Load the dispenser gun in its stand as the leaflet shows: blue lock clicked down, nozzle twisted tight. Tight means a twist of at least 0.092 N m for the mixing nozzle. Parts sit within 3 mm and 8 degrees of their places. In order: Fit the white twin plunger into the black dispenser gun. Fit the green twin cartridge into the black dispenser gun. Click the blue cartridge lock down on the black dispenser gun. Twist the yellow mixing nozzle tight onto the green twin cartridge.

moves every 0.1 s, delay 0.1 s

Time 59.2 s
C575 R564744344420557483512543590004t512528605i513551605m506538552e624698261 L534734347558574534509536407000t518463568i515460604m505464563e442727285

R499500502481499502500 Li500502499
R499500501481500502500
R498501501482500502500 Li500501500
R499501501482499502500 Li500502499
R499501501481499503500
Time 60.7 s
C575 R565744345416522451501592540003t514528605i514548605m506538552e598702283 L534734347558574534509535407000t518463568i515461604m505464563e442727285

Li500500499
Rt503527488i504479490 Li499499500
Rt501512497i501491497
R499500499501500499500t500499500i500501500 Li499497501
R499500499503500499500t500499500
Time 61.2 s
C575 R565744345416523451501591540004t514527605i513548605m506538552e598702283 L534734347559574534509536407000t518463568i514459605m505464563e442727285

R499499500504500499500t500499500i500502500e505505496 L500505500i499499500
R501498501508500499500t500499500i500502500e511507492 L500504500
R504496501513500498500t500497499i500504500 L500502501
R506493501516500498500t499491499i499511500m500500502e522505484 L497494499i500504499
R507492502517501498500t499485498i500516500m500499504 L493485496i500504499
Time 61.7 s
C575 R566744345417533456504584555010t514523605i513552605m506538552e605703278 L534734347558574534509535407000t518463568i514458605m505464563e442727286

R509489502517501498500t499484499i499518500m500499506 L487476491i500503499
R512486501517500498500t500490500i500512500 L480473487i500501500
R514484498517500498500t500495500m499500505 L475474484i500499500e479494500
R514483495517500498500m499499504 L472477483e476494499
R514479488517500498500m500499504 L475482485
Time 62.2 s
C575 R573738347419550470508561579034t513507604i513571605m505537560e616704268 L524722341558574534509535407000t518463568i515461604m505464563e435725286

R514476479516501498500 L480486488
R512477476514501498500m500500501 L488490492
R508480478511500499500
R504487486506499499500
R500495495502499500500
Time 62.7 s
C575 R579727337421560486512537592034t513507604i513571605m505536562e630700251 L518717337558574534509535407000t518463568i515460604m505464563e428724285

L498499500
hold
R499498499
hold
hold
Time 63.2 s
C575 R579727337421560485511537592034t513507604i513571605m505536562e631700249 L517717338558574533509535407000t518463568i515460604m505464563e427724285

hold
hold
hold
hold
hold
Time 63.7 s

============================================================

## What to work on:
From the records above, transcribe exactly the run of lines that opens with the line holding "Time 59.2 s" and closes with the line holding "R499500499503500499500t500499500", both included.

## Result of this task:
Time 59.2 s
C575 R564744344420557483512543590004t512528605i513551605m506538552e624698261 L534734347558574534509536407000t518463568i515460604m505464563e442727285

R499500502481499502500 Li500502499
R499500501481500502500
R498501501482500502500 Li500501500
R499501501482499502500 Li500502499
R499501501481499503500
Time 60.7 s
C575 R565744345416522451501592540003t514528605i514548605m506538552e598702283 L534734347558574534509535407000t518463568i515461604m505464563e442727285

Li500500499
Rt503527488i504479490 Li499499500
Rt501512497i501491497
R499500499501500499500t500499500i500501500 Li499497501
R499500499503500499500t500499500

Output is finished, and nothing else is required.